Things on the web feel a little sluggish today? You aren't imagining things. Security experts claim that the largest cyberattack in Internet history is happening right now, slowing services like Netflix to a crawl and making other global websites completely unreachable. The traffic jam is all due to a very public spat between a Dutch webhosting company and a quiet spam-fighting organization. Here's what you need to know:
What's going on?
Spamhaus is a nonprofit that — you guessed it — helps organizations fight spam and other unwanted stuff by providing them with content filters. The company keeps tabs of malicious servers on exhaustive blacklists. The trouble began when Spamhaus blacklisted a Dutch company called CyberBunker, a service that offers hosting to any kind of website "except child porn and anything related to terrorism." A CyberBunker spokesman said that Spamhaus was abusing its power, and should not be allowed to decide "what goes and does not go on the Internet."
So who's attacking whom?
Spamhaus says CyberBunker has been retaliating with powerful distributed denial of service, or DDoS, attacks. The attacks, which Spamhaus claims started on March 19, are reaching "previously unknown magnitudes, growing to a data stream of 300 billion bits per second," says the New York Times. (For comparison, similar DDoS attacks that crippled major banks peaked at 50 billion bits.) "It's a real number," says Patrick Gilmore, chief architect of Akamai Technologies, a digital content provider. "It is the largest publicly announced DDoS attack in the history of the Internet."
So CyberBunker is attacking Spamhaus directly?
Not exactly.
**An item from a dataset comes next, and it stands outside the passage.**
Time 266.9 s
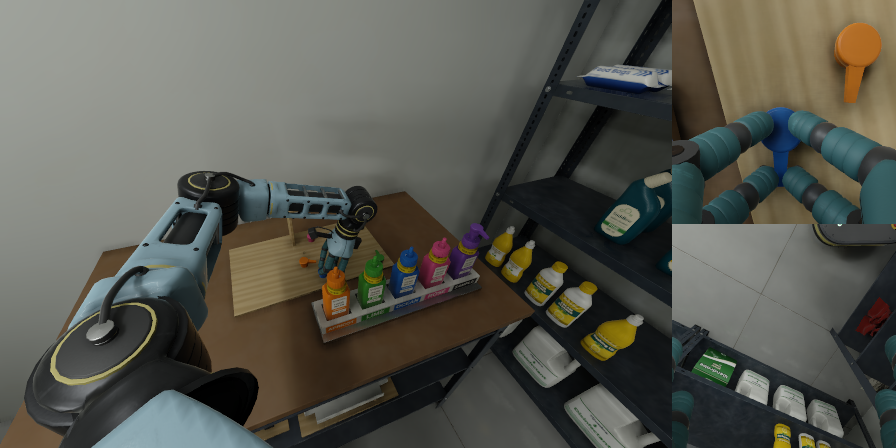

CyberBunker doesn't appear to be responding to anyone's request for comment. Spamhaus, on the other hand, asserts that CyberBunker is cooperating with "criminal gangs" from Eastern Europe and Russia to coordinate the DDoS attacks. These attacks are said to be organized by "swarms of computers called botnets," says the Times. The technique "uses a long-known flaw in the Internet's basic plumbing," akin to "using a machine gun to spray an entire crowd when the intent is to kill one person." In other words, it's causing a major data pileup.
Who are these attacks affecting?
Not to get too technical, but the reason these attacks are so crippling is because they are flooding Spamhaus' Domain Name System, or DNS, with massive amounts of its own data. Spamhaus hosts 80 servers around the world, and hackers are "targeting every part of the Internet infrastructure that they feel can be brought down," says Steve Linford, chief executive of Spamhaus. As such, millions of Internet users trying to access the web may be experiencing delays. Security experts are concerned that as the attacks get more powerful, basic Internet services like email and banking may be jeopardized.
Who first discovered the attacks?
The attacks were first mentioned publicly by a Silicon Valley firm called CloudFlare, which was hired by Spamhaus for security. However, in trying to defend against the DDoS attacks, it, too, ended up being attacked. "These things are essentially like nuclear bombs," said CloudFlare chief executive Matthew Prince. "It's so easy to cause so much damage." Now, other companies like Google are doing their part to make sure the Internet holds together, and are lending Spamhaus resources to "absorb all this traffic."